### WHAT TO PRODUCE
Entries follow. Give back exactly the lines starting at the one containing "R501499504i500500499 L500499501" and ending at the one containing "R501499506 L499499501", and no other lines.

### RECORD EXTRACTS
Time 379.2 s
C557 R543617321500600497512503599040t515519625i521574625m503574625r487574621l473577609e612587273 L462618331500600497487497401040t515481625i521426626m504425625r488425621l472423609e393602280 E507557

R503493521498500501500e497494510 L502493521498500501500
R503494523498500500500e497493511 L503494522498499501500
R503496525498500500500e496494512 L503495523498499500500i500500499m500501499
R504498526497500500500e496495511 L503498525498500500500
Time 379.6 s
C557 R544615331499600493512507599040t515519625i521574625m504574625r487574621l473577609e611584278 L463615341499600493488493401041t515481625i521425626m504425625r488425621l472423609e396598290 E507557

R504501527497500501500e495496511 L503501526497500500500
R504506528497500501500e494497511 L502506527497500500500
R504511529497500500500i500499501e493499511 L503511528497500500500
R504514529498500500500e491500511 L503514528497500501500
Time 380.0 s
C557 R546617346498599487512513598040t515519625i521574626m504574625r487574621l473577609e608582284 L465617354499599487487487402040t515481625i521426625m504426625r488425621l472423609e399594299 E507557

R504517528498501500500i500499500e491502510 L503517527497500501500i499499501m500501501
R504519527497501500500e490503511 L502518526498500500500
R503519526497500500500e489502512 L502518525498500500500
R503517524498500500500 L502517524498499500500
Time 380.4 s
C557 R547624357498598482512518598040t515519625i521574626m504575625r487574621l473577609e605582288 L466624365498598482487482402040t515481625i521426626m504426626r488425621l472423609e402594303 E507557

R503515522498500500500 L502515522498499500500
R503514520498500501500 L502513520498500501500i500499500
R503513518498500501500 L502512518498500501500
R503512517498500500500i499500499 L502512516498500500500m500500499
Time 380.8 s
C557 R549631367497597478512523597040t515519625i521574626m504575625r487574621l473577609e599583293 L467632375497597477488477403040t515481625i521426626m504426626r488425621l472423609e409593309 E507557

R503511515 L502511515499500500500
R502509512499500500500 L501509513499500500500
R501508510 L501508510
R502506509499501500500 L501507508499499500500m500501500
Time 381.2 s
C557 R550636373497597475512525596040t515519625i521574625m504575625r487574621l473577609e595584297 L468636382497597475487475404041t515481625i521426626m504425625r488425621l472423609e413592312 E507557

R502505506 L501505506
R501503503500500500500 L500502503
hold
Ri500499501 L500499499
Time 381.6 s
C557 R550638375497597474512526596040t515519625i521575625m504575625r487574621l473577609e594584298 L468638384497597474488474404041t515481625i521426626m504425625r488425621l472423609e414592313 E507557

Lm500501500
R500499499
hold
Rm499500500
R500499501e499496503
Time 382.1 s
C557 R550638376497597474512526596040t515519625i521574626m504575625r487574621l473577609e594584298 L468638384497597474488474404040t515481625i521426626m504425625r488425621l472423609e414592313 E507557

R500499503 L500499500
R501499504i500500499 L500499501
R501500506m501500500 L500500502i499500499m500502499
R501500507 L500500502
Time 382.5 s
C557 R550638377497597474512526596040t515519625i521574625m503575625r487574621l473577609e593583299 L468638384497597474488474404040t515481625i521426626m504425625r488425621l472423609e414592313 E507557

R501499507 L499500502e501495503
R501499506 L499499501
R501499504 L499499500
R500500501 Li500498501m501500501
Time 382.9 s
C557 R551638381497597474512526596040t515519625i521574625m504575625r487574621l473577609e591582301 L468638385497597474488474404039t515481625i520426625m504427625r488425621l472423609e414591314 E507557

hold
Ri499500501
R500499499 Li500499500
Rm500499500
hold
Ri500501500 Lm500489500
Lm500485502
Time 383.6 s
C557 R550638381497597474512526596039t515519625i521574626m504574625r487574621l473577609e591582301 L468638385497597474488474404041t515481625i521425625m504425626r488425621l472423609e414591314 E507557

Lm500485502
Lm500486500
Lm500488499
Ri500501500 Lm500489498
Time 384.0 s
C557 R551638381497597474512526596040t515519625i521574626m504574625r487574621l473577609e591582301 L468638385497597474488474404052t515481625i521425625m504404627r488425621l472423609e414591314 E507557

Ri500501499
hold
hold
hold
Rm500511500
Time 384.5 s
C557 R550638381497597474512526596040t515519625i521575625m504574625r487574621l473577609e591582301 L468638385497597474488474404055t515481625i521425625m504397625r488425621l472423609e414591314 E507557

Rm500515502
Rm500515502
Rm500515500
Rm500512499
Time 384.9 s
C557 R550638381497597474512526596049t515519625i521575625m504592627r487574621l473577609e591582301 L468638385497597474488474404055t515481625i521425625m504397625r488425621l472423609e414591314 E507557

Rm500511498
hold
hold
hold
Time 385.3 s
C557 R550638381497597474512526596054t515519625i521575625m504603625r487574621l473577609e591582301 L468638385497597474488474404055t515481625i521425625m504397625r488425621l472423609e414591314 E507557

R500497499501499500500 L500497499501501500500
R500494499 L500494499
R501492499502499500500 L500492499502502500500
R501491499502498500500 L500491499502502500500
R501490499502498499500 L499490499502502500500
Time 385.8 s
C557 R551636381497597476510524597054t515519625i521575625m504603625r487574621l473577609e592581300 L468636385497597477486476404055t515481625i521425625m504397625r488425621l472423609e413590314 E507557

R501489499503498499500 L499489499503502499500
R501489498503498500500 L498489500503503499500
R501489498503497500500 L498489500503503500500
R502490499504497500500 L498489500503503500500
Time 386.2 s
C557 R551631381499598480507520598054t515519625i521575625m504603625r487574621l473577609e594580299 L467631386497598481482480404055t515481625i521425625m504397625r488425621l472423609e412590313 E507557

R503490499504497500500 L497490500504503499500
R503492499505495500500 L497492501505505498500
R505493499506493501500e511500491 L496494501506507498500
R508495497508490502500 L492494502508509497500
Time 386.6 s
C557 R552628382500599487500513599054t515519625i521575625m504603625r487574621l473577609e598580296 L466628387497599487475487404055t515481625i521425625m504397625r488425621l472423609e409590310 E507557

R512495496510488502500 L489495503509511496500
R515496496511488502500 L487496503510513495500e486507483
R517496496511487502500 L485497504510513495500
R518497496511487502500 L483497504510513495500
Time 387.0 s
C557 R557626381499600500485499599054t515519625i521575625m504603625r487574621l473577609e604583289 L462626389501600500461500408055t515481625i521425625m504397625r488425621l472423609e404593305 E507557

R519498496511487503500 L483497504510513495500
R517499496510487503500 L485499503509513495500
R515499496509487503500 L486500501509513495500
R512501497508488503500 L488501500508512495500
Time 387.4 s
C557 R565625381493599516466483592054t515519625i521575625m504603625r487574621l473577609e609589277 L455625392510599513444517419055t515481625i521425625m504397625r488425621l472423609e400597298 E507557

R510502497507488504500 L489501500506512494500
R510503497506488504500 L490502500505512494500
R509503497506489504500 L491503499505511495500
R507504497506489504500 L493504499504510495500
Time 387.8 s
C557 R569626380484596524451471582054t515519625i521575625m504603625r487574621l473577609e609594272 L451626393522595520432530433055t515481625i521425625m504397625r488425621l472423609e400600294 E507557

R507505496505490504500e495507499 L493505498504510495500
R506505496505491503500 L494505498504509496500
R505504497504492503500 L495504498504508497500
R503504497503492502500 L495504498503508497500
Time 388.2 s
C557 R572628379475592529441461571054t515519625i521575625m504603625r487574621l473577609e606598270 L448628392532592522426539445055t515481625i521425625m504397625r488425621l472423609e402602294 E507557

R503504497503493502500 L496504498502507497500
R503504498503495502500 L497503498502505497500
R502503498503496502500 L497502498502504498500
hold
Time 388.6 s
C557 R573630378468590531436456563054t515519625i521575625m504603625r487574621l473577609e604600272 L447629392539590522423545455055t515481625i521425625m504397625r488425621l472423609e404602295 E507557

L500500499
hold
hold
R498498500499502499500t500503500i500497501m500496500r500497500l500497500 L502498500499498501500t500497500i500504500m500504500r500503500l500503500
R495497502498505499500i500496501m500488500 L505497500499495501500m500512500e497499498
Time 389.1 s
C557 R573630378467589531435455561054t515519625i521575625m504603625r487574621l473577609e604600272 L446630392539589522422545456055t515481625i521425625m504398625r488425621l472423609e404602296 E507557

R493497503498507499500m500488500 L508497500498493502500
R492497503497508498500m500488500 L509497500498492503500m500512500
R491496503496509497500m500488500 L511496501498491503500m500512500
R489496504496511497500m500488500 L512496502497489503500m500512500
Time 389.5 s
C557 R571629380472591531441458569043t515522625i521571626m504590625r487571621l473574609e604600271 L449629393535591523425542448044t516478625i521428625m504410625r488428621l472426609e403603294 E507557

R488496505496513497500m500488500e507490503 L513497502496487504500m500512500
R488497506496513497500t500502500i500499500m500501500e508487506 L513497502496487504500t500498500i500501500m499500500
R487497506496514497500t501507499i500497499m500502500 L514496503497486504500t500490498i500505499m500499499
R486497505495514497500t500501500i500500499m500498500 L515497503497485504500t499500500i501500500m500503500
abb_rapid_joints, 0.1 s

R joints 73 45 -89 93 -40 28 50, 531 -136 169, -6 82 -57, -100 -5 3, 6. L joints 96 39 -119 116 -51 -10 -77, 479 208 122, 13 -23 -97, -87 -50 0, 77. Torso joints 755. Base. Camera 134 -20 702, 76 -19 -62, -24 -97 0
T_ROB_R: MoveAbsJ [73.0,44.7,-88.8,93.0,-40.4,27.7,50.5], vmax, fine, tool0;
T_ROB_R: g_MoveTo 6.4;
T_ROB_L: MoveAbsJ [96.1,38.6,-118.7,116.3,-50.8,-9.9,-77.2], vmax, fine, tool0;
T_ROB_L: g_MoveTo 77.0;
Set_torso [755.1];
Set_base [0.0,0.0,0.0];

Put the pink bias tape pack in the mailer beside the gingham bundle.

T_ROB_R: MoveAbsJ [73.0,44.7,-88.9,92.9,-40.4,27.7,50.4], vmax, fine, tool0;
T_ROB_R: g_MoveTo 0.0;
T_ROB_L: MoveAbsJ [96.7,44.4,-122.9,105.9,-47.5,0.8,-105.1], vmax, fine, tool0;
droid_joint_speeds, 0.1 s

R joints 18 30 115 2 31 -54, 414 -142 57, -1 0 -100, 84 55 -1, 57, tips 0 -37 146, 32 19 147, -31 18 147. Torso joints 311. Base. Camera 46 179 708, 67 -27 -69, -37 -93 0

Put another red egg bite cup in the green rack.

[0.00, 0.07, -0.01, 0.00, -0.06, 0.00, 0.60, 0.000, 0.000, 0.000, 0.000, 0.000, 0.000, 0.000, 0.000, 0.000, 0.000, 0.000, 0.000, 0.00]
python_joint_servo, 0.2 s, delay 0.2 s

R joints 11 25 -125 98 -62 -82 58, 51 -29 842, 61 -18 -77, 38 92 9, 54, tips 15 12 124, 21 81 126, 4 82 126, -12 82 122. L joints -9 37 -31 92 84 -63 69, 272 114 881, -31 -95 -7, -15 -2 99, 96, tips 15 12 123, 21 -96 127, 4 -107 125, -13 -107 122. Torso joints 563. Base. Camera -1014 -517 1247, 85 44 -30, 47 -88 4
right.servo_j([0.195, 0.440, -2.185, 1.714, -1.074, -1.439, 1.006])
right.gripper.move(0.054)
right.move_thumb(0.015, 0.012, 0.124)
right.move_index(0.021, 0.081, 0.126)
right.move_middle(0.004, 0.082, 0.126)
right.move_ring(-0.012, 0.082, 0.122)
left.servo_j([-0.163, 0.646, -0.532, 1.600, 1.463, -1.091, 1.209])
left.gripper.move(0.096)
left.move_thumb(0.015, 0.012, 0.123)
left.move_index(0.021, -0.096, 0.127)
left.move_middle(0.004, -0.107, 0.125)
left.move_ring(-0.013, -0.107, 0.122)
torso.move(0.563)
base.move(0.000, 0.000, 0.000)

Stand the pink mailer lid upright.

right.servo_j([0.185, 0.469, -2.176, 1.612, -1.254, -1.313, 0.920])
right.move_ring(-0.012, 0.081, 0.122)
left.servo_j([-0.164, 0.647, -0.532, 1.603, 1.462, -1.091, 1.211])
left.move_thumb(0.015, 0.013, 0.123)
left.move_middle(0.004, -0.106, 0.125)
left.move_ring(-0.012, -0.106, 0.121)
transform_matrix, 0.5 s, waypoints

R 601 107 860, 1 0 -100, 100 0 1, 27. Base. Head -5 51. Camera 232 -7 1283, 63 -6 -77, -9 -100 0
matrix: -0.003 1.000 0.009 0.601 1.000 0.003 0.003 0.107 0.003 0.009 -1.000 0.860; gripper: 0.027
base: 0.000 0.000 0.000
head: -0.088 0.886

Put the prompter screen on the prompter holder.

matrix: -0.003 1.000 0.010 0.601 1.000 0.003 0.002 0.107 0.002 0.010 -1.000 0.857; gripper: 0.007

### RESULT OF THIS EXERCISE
R501499504i500500499 L500499501
R501500506m501500500 L500500502i499500499m500502499
R501500507 L500500502
Time 382.5 s
C557 R550638377497597474512526596040t515519625i521574625m503575625r487574621l473577609e593583299 L468638384497597474488474404040t515481625i521426626m504425625r488425621l472423609e414592313 E507557

R501499507 L499500502e501495503
R501499506 L499499501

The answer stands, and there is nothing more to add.